Overview and Purpose

The Composite JSON Index is an enhanced version of the JSON Index.

The Composite JSON Index is available from Apache Pinot version 1.4.0.

In addition to the features of the JSON index, this index supports:

  • Indexing select path(s) with internal range and/or text index.
  • Controlling which paths are included in inverted index (to make the index smaller, speed up index build).
  • Applying a filter to the number of matching flattened documents (per JSON document).
  • Controlling how often to flush with the off-heap index creator and also limiting temporary memory usage.
  • Disabling the indexing of array positions (to make the index smaller).

The composite JSON index heavily optimizes document id mappings to reduce the index size and improve performance.

Creating both the JSON Index and the Composite JSON Index on the same column is not recommended. When evaluating the JSON_MATCH function, Pinot first checks for the regular JSON Index, ignoring the Composite JSON Index.

Example Illustration

Benchmark testing shows a significant response time reduction for range expressions.

Consider the query:

select count(*) 
from users 
where JSON_MATCH(json, '"$[*].TSTMP" between 1577836800000 AND 1735689599999')
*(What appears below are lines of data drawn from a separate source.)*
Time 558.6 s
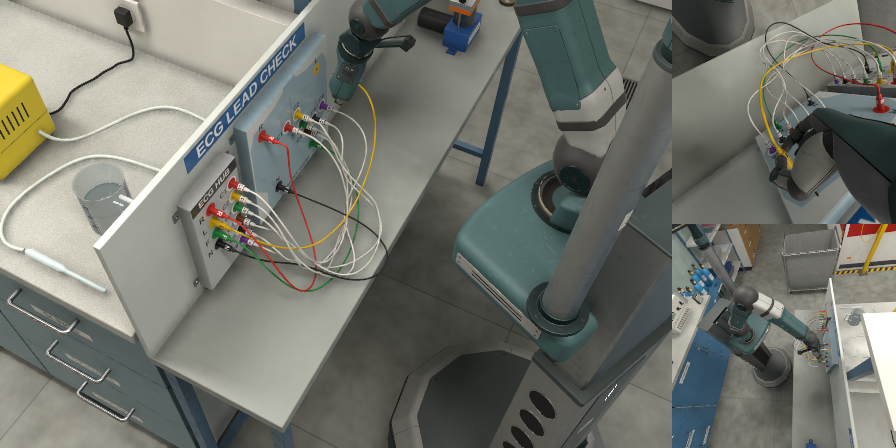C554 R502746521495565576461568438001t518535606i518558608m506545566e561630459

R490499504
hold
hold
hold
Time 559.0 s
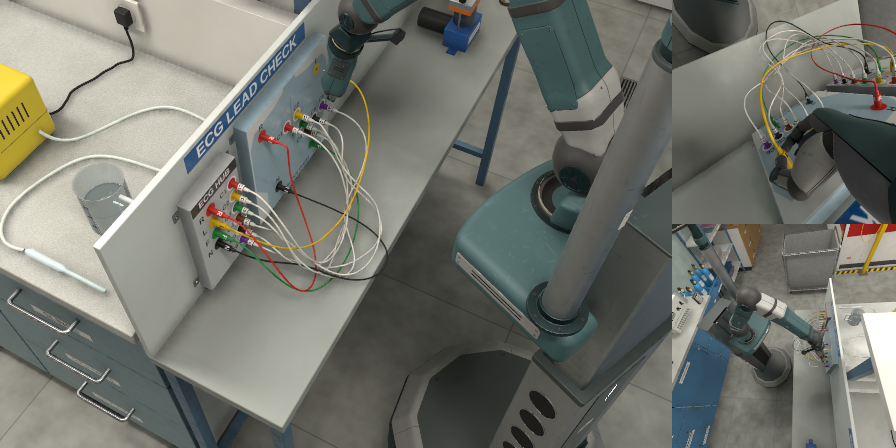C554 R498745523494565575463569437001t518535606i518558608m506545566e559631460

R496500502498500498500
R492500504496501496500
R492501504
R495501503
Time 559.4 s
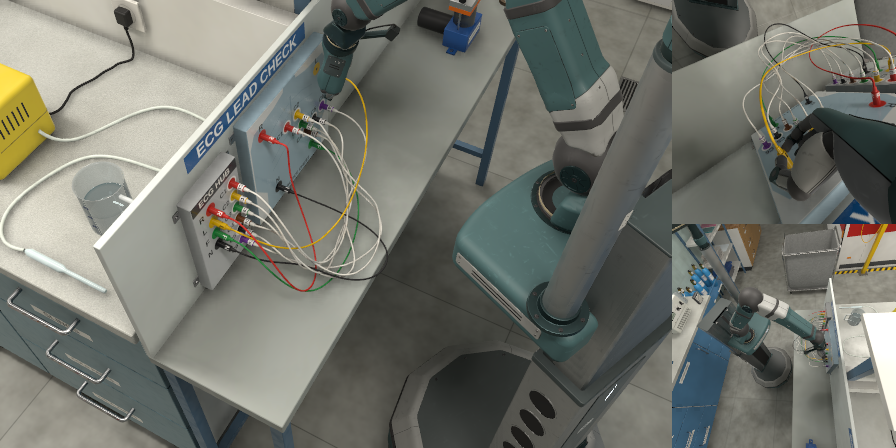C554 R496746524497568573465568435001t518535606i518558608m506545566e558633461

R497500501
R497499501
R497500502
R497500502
The query takes 1200ms with a regular JSON index, but only 5ms with the composite JSON index.

Configuration

Enabling Composite JSON Index

To enable a composite JSON index on a column in your StarTree Cloud table, add the following configuration to your table definition:

"compositeJson": {
   "flushThreshold": 10000,
   "enablePositionalIndexing": true,
   "invertedIndexConfigs": [{"path": "$.id"}]
   "rangeIndexConfigs": [{
         "path": "$[*].dateTime",
         "name" : "dateTime",
         "dataType": "LONG",
         "createDictionary":"true",
         "dictionaryType": "fixedLength",
         "defaultValue": "0"
    }]
   "textIndexConfigs": [{"path": "$[*].skills", "name" : "skills"}]
}

Configuration Parameters

The composite JSON index configuration supports the JSON index options, as well as:

  1. flushThreshold: Flush off-heap posting list every n documents to limit memory usage.
  2. enablePositionalIndexing: Indicates whether to include array indexes or not.
    • Optional
    • Default: true
    • When set to false, then Pinot won’t include array indexes in the inverted index.
  3. invertedIndexConfigs: A list of paths to add to the inverted index.
    • Default: empty
    • Can be a single element with "includeAllPaths":true, to include everything
  4. rangeIndexConfigs: A list of paths to include in internal range index(es), along with settings.
    Supports the following parameters:
    • path: JSON path of field to index
      • Required
    • name: The name for the field.
      • Required and must be unique.
    • dataType: Data type of the JSON field.
      • Required
      • When createDictionary=true, this parameter accepts accepts INT, LONG, FLOAT, DOUBLE, STRING, BIG_DECIMAL.
      • Otherwise this parameter accepts INT, LONG, FLOAT, DOUBLE.
    • createDictionary: Indicates whether to create the dictionary for the field.
      • Optional
      • Default: false
    • dictionaryType: Indicates the type, fixedLength or variableLength.
      • Optional
      • Default: variableLength
      • Due to dictionary limitations, Pinot currently supports only variableLength for BIG_DECIMAL.
    • defaultValue: A value for flattened records that don’t include the field, or that contain a badly formed value.
      • Optional
  5. textIndexConfigs: A list of paths to include in the internal Lucene text index(es).
    • Accepts path and name parameters.
    • The name parameter must be unique.

Example Queries

Range-index-based range query against a JSON field

SELECT count(*) 
FROM users 
WHERE JSON_MATCH(json, '""$[*].timestamp" between 1577836800000 AND 1735689599999')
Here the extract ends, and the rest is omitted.